To exchange tokens inside Polygon, you can use the decentralized exchange Quickswap — a fork of Uniswap V2. The exchange is powered by automated market makers (AMMs) and liquidity pools (LPs), and over 100 coins are available for exchange on the platform. Users can also provide liquidity to LPs, or lending protocols, in order to farm yields.
Today, Polygon is integrated with some of the largest blockchain protocols in the decentralized finance niche. For example, one of the first projects to announce the use of Polygon was Aave, which leverages the L2 to allow for quick and easy lending and borrowing.
Decentralized exchange SushiSwap’s integration with Polygon allows users to provide liquidity, make deposits, and exchange tokens with significant savings on fees compared to L1.

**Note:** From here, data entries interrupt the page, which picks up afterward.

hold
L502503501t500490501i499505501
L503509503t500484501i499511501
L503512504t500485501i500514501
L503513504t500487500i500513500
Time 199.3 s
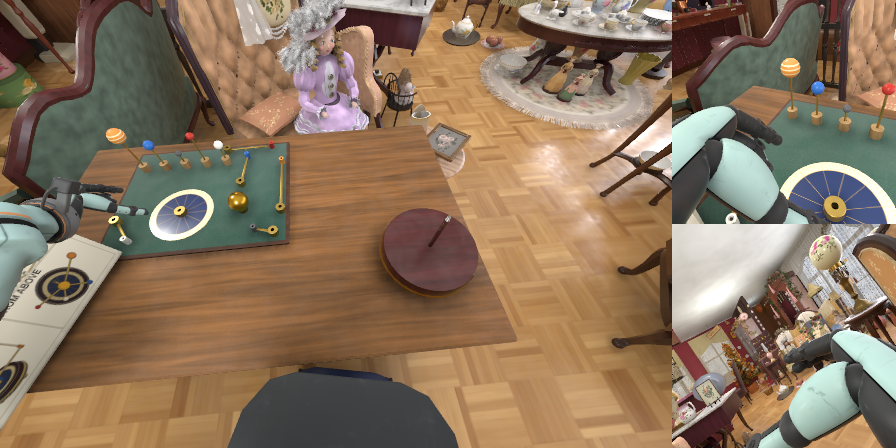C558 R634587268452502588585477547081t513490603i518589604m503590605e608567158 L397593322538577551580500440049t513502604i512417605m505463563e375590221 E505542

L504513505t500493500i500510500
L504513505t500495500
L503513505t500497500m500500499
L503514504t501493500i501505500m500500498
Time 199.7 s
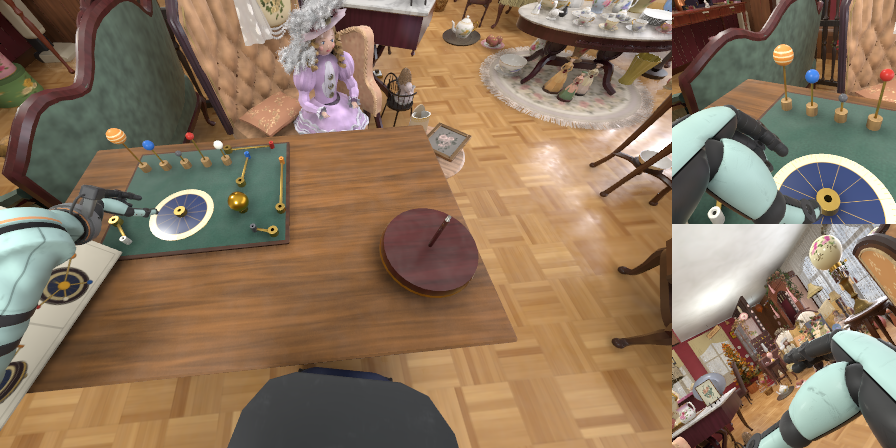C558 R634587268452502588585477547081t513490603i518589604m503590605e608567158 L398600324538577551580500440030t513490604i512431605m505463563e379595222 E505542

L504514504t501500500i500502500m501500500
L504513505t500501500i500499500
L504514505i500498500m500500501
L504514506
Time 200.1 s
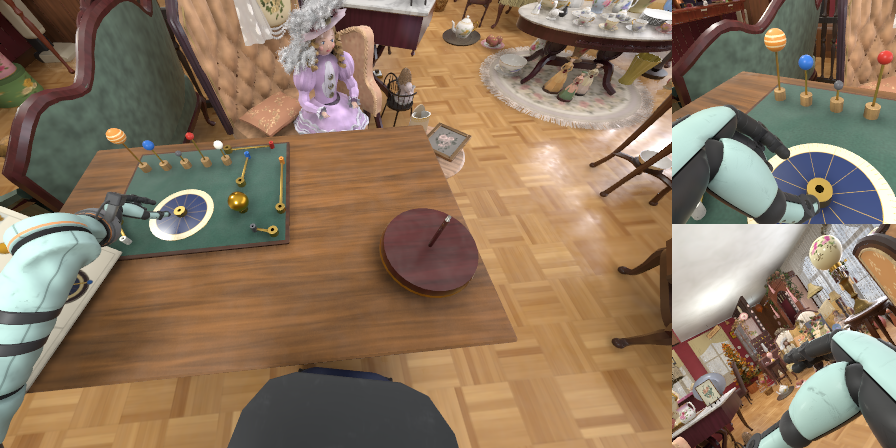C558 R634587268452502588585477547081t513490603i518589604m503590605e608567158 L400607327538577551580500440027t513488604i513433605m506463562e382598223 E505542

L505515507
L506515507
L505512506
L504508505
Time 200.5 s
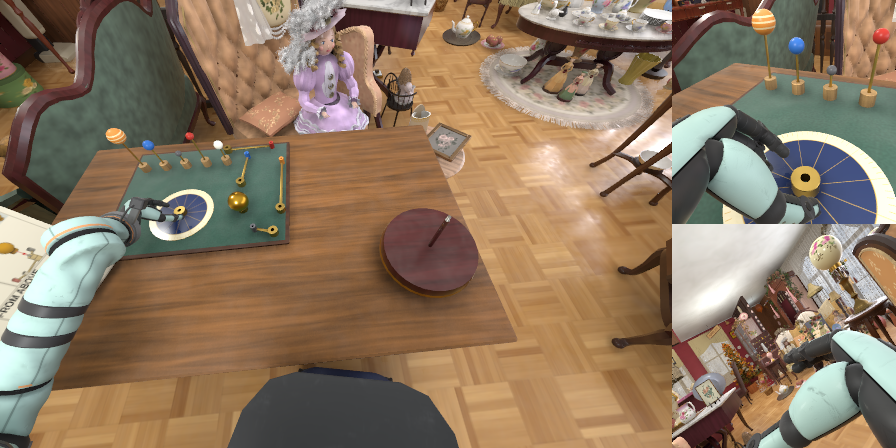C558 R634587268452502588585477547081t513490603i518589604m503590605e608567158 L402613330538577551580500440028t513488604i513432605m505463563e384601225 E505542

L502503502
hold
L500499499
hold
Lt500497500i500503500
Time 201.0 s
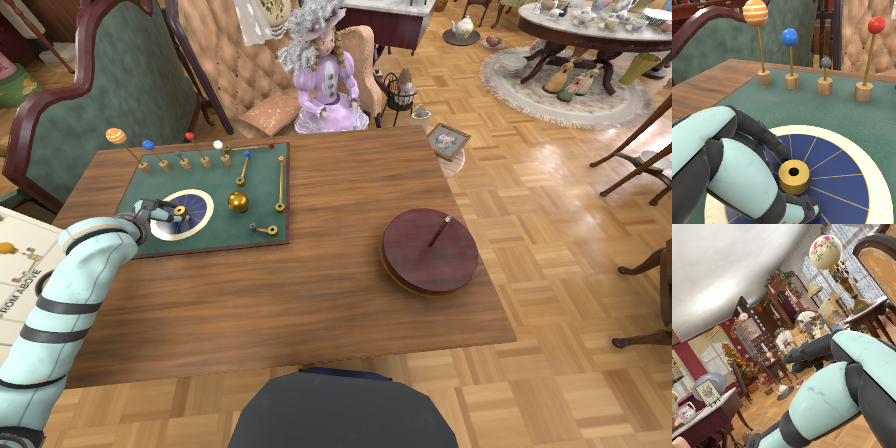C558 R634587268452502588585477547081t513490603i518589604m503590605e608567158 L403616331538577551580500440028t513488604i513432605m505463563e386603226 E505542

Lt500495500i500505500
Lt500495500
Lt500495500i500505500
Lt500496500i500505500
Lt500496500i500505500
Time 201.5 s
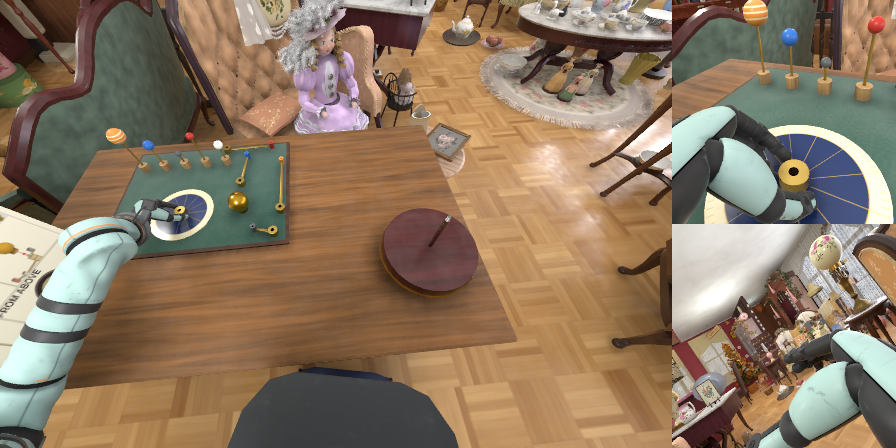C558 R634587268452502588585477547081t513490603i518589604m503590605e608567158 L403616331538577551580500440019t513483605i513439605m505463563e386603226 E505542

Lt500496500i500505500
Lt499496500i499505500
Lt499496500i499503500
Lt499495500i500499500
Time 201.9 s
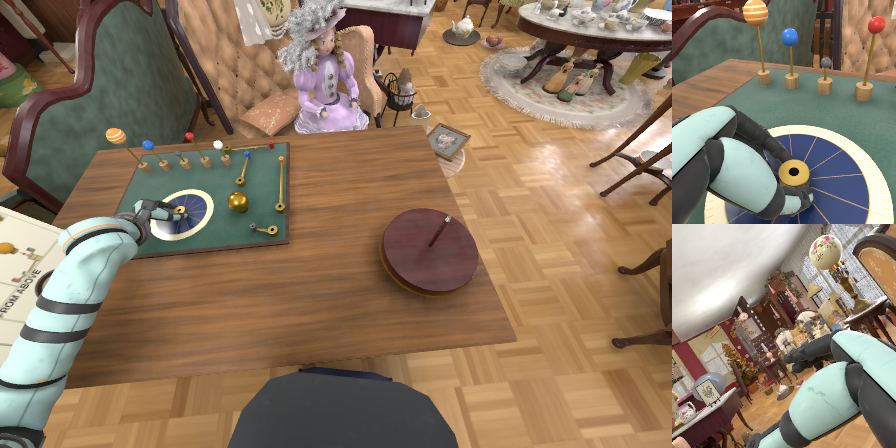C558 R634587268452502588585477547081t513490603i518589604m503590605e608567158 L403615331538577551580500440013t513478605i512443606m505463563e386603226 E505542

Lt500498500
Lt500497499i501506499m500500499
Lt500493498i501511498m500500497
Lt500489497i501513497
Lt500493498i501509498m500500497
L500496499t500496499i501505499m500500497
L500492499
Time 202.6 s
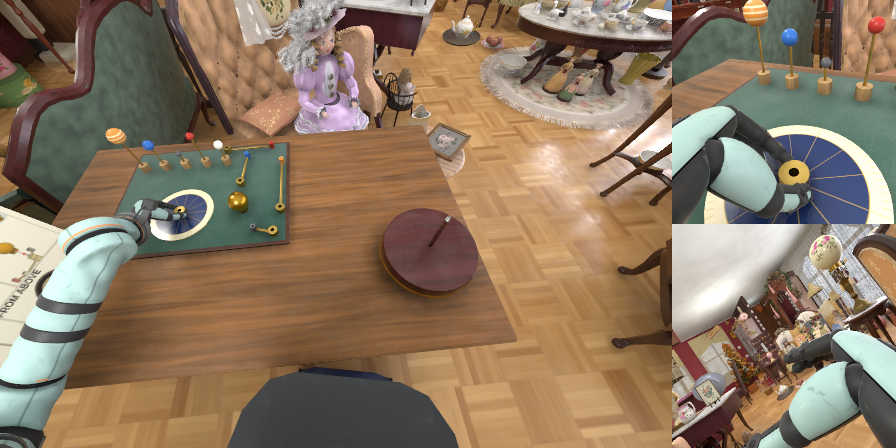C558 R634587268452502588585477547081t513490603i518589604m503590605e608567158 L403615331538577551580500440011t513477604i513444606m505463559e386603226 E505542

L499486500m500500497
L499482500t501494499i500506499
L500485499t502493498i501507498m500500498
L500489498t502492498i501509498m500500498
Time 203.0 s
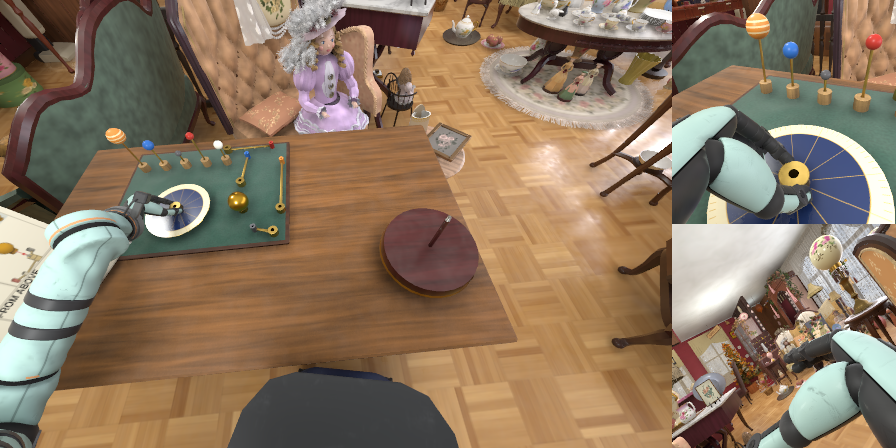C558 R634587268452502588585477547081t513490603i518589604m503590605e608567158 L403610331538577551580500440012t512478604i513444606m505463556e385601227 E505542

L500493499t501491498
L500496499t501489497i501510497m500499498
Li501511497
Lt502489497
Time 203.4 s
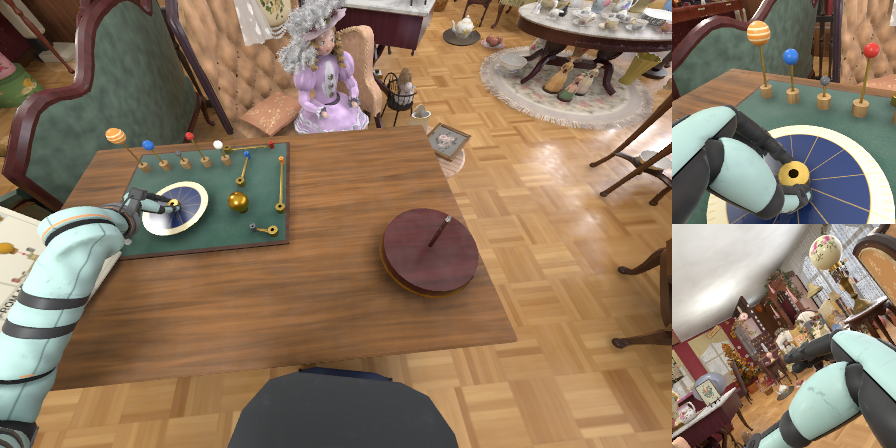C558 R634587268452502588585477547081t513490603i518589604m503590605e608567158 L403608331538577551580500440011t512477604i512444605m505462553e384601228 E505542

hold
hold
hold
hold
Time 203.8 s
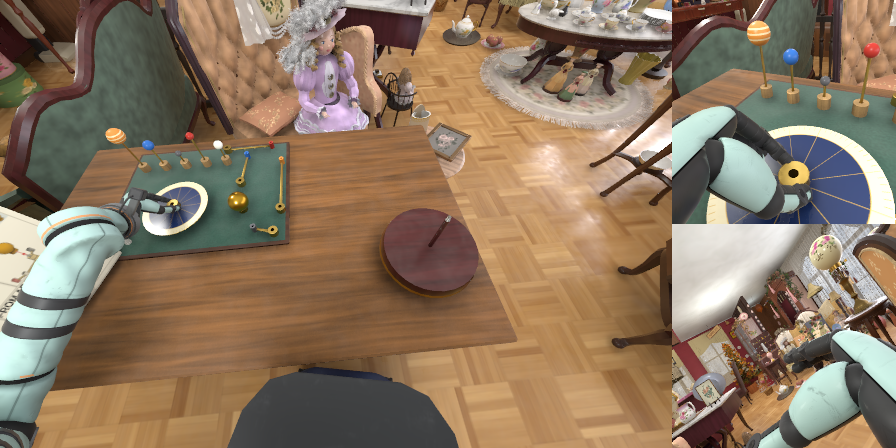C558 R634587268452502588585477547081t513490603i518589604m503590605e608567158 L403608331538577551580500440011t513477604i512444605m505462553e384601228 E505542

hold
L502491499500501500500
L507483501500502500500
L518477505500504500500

The mStable protocol provides access to its pegged asset infrastructure using Polygon, allowing users to exchange DAI, USDT, mUSDT, and USDC stablecoins with zero fees.
The largest NFT marketplace, OpenSea, uses L2 for some of its transactions. In order to identify which NFTs can be purchased using Polygon, a corresponding logo has been added to the relevant offerings.
Plenty more projects use the Polygon network–including Balancer, Kyber Network, Curve, Dfyn, Aavegotchi, and more. Mass adoption is still far off, but growth is strong: according to TheBlock, Polygon’s TVL (the volume of assets locked in smart contracts) has grown more than 20-fold since early spring 2021 to about $6 billion.
With the growing popularity of DeFi and NFTs, the need for layer two solutions has increased. Polygon reduces fees, improves interoperability between ecosystems, and offers developers the ability to create their own networks that are compatible with Polygon and Ethereum. And given the recent news about the creation of a DAO to manage decentralized finance and the ecosystem, it could be argued that this is one of the fastest-growing Ethereum blockchain scaling solutions.